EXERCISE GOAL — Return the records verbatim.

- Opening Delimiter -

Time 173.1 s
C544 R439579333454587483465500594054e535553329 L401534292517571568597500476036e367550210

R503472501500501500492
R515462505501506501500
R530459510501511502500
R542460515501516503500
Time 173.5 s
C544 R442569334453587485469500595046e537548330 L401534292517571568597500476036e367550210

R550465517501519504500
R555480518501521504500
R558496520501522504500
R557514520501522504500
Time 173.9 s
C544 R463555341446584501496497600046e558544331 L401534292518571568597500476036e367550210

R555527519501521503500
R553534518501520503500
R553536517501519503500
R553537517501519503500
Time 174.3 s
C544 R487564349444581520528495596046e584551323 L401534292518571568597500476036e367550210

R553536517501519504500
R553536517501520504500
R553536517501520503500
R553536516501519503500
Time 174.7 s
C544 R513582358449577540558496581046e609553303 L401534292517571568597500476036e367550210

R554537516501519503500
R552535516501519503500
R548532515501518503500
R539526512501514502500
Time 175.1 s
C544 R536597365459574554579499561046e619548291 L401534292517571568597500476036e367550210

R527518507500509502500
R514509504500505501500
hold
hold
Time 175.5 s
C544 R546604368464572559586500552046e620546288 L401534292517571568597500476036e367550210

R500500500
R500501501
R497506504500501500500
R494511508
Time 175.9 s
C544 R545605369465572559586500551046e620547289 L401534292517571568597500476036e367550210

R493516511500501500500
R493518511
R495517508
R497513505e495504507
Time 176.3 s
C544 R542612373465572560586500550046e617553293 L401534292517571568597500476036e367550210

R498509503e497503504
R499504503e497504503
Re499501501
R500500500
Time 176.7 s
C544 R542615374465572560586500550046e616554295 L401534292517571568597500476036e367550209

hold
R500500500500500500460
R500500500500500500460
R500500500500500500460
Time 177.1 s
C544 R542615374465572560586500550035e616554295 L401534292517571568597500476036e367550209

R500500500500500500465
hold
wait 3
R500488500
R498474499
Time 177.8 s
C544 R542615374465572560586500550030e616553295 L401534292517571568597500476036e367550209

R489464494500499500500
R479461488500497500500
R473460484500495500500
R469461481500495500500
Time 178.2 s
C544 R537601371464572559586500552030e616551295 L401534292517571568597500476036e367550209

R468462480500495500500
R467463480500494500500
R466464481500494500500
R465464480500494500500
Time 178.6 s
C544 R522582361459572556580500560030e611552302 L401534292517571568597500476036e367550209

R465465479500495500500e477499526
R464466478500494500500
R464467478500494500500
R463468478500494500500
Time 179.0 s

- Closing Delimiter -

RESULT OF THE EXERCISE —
Time 173.1 s
C544 R439579333454587483465500594054e535553329 L401534292517571568597500476036e367550210

R503472501500501500492
R515462505501506501500
R530459510501511502500
R542460515501516503500
Time 173.5 s
C544 R442569334453587485469500595046e537548330 L401534292517571568597500476036e367550210

R550465517501519504500
R555480518501521504500
R558496520501522504500
R557514520501522504500
Time 173.9 s
C544 R463555341446584501496497600046e558544331 L401534292518571568597500476036e367550210

R555527519501521503500
R553534518501520503500
R553536517501519503500
R553537517501519503500
Time 174.3 s
C544 R487564349444581520528495596046e584551323 L401534292518571568597500476036e367550210

R553536517501519504500
R553536517501520504500
R553536517501520503500
R553536516501519503500
Time 174.7 s
C544 R513582358449577540558496581046e609553303 L401534292517571568597500476036e367550210

R554537516501519503500
R552535516501519503500
R548532515501518503500
R539526512501514502500
Time 175.1 s
C544 R536597365459574554579499561046e619548291 L401534292517571568597500476036e367550210

R527518507500509502500
R514509504500505501500
hold
hold
Time 175.5 s
C544 R546604368464572559586500552046e620546288 L401534292517571568597500476036e367550210

R500500500
R500501501
R497506504500501500500
R494511508
Time 175.9 s
C544 R545605369465572559586500551046e620547289 L401534292517571568597500476036e367550210

R493516511500501500500
R493518511
R495517508
R497513505e495504507
Time 176.3 s
C544 R542612373465572560586500550046e617553293 L401534292517571568597500476036e367550210

R498509503e497503504
R499504503e497504503
Re499501501
R500500500
Time 176.7 s
C544 R542615374465572560586500550046e616554295 L401534292517571568597500476036e367550209

hold
R500500500500500500460
R500500500500500500460
R500500500500500500460
Time 177.1 s
C544 R542615374465572560586500550035e616554295 L401534292517571568597500476036e367550209

R500500500500500500465
hold
wait 3
R500488500
R498474499
Time 177.8 s
C544 R542615374465572560586500550030e616553295 L401534292517571568597500476036e367550209

R489464494500499500500
R479461488500497500500
R473460484500495500500
R469461481500495500500
Time 178.2 s
C544 R537601371464572559586500552030e616551295 L401534292517571568597500476036e367550209

R468462480500495500500
R467463480500494500500
R466464481500494500500
R465464480500494500500
Time 178.6 s
C544 R522582361459572556580500560030e611552302 L401534292517571568597500476036e367550209

R465465479500495500500e477499526
R464466478500494500500
R464467478500494500500
R463468478500494500500
Time 179.0 s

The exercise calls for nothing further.